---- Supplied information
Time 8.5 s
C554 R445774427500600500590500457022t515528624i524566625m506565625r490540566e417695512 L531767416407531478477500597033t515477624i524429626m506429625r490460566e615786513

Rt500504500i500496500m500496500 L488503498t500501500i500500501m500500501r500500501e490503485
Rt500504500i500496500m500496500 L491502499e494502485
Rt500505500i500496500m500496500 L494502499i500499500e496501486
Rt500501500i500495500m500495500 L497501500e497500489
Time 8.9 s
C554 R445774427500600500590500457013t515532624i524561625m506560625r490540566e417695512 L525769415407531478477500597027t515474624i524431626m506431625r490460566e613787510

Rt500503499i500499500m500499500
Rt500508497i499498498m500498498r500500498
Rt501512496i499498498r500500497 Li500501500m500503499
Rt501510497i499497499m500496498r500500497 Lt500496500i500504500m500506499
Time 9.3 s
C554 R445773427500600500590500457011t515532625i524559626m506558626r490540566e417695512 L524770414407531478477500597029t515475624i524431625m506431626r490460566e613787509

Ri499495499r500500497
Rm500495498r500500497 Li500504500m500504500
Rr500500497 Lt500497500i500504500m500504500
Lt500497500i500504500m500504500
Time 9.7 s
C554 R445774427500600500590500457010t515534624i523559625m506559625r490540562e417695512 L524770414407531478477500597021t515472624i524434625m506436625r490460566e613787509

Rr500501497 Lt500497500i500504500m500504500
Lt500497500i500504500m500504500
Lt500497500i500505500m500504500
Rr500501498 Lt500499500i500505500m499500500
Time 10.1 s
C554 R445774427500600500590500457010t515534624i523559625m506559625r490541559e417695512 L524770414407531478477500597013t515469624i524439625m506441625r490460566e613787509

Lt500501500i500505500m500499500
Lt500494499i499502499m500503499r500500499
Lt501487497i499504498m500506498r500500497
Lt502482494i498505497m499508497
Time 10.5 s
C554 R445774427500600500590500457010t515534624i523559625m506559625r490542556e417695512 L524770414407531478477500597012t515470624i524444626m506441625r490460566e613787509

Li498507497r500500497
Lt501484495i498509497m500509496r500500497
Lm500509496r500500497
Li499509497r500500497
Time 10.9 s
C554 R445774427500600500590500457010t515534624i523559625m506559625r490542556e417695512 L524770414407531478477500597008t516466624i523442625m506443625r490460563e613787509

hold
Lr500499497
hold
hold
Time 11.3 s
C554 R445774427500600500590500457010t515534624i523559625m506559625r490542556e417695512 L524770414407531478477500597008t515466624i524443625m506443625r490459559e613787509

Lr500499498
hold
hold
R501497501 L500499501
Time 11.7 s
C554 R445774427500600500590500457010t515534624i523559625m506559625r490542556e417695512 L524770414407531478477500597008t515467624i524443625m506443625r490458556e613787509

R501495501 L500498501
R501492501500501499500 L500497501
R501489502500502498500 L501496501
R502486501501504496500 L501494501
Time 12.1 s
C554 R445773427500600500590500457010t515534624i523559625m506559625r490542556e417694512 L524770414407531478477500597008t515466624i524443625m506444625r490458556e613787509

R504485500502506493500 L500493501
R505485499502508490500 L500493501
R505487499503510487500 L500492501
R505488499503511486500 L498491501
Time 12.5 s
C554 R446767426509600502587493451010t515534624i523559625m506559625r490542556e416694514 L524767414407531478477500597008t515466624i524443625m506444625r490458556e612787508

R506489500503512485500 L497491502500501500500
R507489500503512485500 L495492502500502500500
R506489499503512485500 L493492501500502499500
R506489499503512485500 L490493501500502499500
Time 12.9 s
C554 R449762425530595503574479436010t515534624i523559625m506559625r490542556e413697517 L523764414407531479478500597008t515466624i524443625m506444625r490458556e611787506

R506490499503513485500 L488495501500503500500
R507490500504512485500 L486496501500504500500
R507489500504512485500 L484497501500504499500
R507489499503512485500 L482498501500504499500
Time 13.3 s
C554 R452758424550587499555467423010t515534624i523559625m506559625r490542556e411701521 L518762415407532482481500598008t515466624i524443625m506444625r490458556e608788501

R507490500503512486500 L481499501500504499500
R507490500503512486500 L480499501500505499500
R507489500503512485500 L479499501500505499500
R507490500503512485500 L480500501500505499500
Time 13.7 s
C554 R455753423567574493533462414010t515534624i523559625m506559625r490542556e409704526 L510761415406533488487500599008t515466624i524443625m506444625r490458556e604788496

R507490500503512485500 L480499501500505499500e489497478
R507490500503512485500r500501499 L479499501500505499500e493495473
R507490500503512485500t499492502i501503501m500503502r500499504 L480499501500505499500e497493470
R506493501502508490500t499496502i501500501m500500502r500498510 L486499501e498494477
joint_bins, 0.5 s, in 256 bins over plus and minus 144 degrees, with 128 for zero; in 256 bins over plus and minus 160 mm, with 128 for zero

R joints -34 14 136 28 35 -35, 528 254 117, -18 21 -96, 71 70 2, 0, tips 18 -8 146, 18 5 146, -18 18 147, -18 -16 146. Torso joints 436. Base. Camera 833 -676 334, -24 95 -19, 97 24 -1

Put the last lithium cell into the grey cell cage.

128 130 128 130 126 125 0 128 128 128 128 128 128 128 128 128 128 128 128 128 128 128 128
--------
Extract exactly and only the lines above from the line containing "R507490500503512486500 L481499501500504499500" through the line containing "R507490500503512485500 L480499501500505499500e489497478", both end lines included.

R507490500503512486500 L481499501500504499500
R507490500503512486500 L480499501500505499500
R507489500503512485500 L479499501500505499500
R507490500503512485500 L480500501500505499500
Time 13.7 s
C554 R455753423567574493533462414010t515534624i523559625m506559625r490542556e409704526 L510761415406533488487500599008t515466624i524443625m506444625r490458556e604788496

R507490500503512485500 L480499501500505499500e489497478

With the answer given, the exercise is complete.